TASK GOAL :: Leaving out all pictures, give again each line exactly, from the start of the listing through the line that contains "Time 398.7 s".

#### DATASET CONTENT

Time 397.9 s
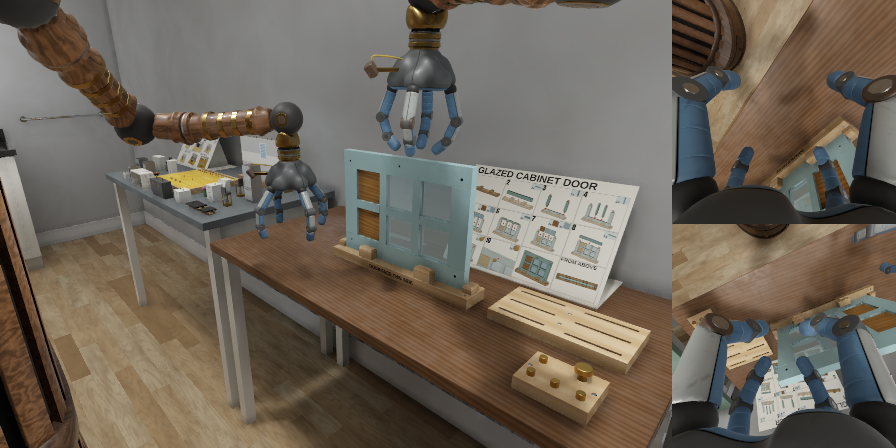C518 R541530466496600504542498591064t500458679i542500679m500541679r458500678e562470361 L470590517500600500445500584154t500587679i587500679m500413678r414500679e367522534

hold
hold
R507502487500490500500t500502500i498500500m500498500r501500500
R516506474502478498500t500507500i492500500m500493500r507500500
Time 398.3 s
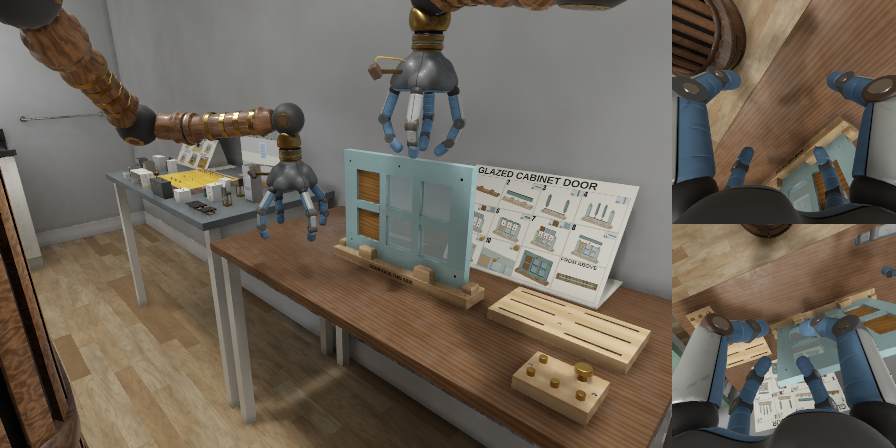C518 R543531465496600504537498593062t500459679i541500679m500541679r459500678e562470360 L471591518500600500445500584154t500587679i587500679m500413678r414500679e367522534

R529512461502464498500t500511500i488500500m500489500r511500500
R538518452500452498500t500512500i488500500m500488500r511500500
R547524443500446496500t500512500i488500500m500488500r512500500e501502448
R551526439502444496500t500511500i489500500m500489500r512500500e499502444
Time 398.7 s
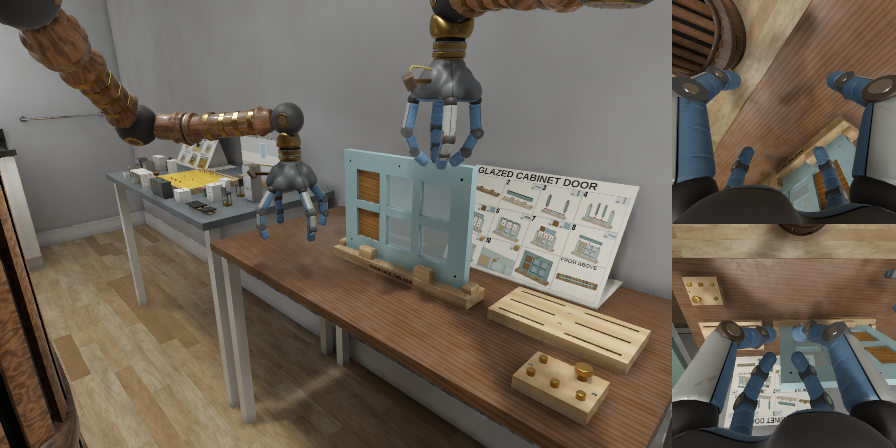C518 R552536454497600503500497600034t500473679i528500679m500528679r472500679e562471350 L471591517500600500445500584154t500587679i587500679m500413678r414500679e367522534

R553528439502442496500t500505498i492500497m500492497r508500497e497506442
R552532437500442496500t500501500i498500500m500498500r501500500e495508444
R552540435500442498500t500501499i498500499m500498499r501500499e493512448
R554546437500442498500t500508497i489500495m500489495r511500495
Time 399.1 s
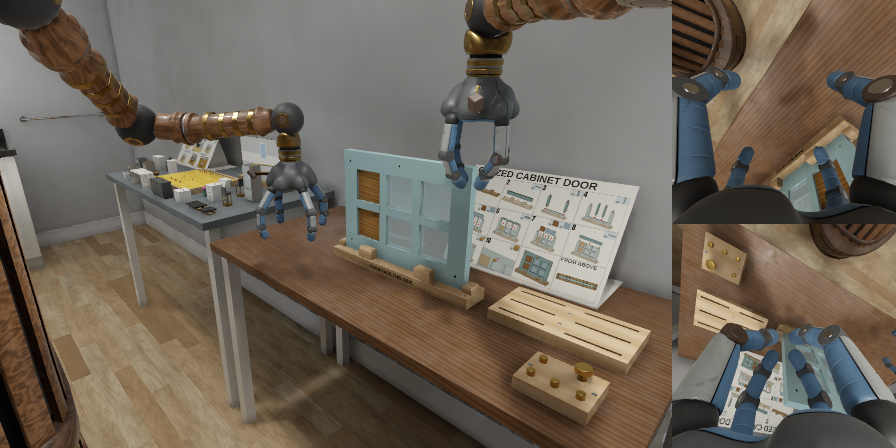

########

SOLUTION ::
Time 397.9 s
C518 R541530466496600504542498591064t500458679i542500679m500541679r458500678e562470361 L470590517500600500445500584154t500587679i587500679m500413678r414500679e367522534

hold
hold
R507502487500490500500t500502500i498500500m500498500r501500500
R516506474502478498500t500507500i492500500m500493500r507500500
Time 398.3 s
C518 R543531465496600504537498593062t500459679i541500679m500541679r459500678e562470360 L471591518500600500445500584154t500587679i587500679m500413678r414500679e367522534

R529512461502464498500t500511500i488500500m500489500r511500500
R538518452500452498500t500512500i488500500m500488500r511500500
R547524443500446496500t500512500i488500500m500488500r512500500e501502448
R551526439502444496500t500511500i489500500m500489500r512500500e499502444
Time 398.7 s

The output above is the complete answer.